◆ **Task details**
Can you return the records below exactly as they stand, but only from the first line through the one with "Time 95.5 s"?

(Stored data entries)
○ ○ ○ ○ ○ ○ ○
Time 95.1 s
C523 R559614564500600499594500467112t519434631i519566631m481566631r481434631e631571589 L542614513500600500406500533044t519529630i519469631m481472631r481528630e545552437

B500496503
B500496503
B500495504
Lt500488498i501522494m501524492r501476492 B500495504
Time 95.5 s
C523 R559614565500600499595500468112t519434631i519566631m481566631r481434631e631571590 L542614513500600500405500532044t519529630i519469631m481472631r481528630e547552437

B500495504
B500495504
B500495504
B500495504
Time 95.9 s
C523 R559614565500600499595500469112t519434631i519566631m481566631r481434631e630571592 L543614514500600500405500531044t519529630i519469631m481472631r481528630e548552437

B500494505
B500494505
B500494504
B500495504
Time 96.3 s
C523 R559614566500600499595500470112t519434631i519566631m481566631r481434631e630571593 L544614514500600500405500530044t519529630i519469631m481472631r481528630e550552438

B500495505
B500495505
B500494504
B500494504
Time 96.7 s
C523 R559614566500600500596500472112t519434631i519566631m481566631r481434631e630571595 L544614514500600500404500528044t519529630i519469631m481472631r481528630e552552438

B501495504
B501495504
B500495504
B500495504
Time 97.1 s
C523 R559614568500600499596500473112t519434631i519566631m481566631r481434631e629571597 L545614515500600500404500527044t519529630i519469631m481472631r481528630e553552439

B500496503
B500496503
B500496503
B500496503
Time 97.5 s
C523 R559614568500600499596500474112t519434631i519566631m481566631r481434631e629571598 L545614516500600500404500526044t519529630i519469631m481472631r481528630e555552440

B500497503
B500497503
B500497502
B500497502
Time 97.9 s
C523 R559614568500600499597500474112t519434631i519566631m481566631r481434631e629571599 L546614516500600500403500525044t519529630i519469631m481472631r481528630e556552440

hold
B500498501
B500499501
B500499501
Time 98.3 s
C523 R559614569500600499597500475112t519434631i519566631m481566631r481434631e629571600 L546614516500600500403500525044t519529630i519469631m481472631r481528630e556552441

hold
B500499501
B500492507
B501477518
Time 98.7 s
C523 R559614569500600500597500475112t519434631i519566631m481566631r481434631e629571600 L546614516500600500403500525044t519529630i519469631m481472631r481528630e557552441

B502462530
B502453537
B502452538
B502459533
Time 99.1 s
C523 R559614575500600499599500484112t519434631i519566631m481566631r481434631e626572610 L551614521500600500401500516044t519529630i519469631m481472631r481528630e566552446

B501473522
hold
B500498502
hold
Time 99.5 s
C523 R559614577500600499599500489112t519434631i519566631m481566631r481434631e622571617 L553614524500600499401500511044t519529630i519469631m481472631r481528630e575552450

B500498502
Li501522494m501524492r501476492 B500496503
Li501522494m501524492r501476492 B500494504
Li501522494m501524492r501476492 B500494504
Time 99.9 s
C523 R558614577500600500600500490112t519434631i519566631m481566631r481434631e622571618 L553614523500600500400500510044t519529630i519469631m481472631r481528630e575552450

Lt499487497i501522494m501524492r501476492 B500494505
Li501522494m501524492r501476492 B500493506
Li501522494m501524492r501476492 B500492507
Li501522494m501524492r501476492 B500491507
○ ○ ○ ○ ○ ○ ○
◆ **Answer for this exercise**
Time 95.1 s
C523 R559614564500600499594500467112t519434631i519566631m481566631r481434631e631571589 L542614513500600500406500533044t519529630i519469631m481472631r481528630e545552437

B500496503
B500496503
B500495504
Lt500488498i501522494m501524492r501476492 B500495504
Time 95.5 s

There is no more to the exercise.